Moreover, in agreement with our previous data showing that the cAMP/PKA pathway activates β-catenin in FPC-defective cholangiocytes, we found that increasing cAMP levels induced CXCL10 gene expression and protein secretion and this was abolished upon PKA inhibition (Figure 4E, F). Interestingly, the cAMP and β-catenin dependence of CXCL10 production was only evident in FPC-defective cholangiocytes, as WT cholangiocytes were not affected, indicating that these changes may be directly related to the fibrocystin function.
Having established that STAT3 and β-Catenin control CXCL10 production in FPC-defective cholangiocytes, we investigated if STAT3 phosphorylation was affected by β-Catenin silencing. As shown in Figure 5, we found that β-Catenin silencing did not change the amount of total STAT3, but reduced the nuclear fraction of pSTAT3 in FPC-defective cholangiocytes (Figure 5A–D, Supplementary Figure 3C). The same results were obtained by using the β-Catenin inhibitor ICG-001 (10 μM, one-hour treatment) (Figure 5, E, F, Supplementary Figure 3A). This effect was specific for FPC-defective cholangiocytes, as it was not observed in WT cells. (Figure 5, E, F, Supplementary Figure 3A, B). Furthermore, we found that inhibition of Rac1 significantly reduced the amount of nuclear pSTAT3 (Figure 5E). Finally, by using the PLA assay, we also show evidence (figure 5F) that β-catenin and STA3 physically interact. These important results are in agreement with our previous finding (10) showing that Rac1 facilitated β-catenin nuclear translocation in FPC− cholangiocytes, and with other studies (24) showing that Rac1 is required for STAT3 nuclear translocation. Thus, altogether our data suggest that STA3 and β-catenin bind together and Rac1 facilitate the nuclear translocation of this complex.
Increased IL-1β stimulates CXCL10 secretion through STAT3 in FPC-defective cholangiocytes
We have previously showed that, pro-IL-1β gene is over-expressed by liver cysts isolated with LCM in Pkhd1del4/del4 mice (8). Consistent with these observations, we found that in vivo, the gene expression of pro-IL-1β precedes the expression of Cxcl10. In fact, in FACS-sorted EpCAM-positive isolated cholangiocytes, at one month of age, pro-IL-1β gene expression levels were already significantly increased (Figure 6A), on the contrary to Cxcl10 which expression was not increased at the same age (Figure 6B). IF of liver specimens showed that FPC-defective cholangiocytes expressed IL-1β at the cell surface (Figure 6C, Supplementary Figure 4A) already at one month of age, whereas CXCL10 expression was not detected at one month of age, (Supplementary Figure 4A).
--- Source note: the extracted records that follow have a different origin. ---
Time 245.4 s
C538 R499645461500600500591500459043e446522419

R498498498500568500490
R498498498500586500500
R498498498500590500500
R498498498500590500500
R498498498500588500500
Whereas, CXCL10 was clearly detected at 3 months of age (Supplementary Figure 4A).
We next measured pro-IL-1β gene expression and secretion in the supernatant of cultured FPC-defective cholangiocytes and found that both pro-IL1β mRNA and IL-1β were significantly increased (Figure 7A, B). Secretion of IL-1β by isolated FPC-defective cells indicate this is a cell-autonomous phenomenon, possibly a consequence of defective fibrocystin.
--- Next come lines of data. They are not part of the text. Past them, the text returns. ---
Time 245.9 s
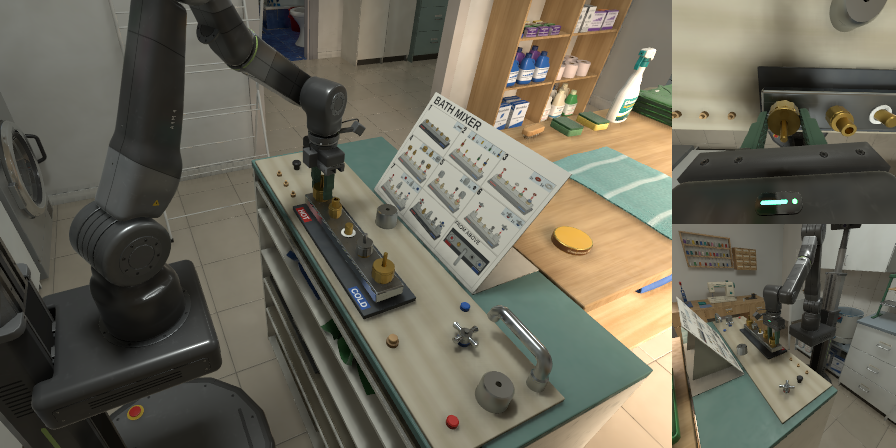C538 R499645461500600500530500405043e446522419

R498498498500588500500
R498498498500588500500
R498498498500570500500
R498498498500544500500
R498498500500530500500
Since IL-1β, is known to induce the production of several chemokines (25), we tested the hypothesis that IL-1β may modulate CXCL10 expression in FPC-defective cholangiocytes. After treating WT and FPC-defective cholangiocytes with IL-1β (5 ng/ml) for 24 hours we found that IL-1β increased Cxcl10 gene expression by 16-fold (RT-PCR) and CXCL10 protein secretion by two-fold (ELISA) in FPC-defective cholangiocytes but not in WT cells (Figure 7C, D).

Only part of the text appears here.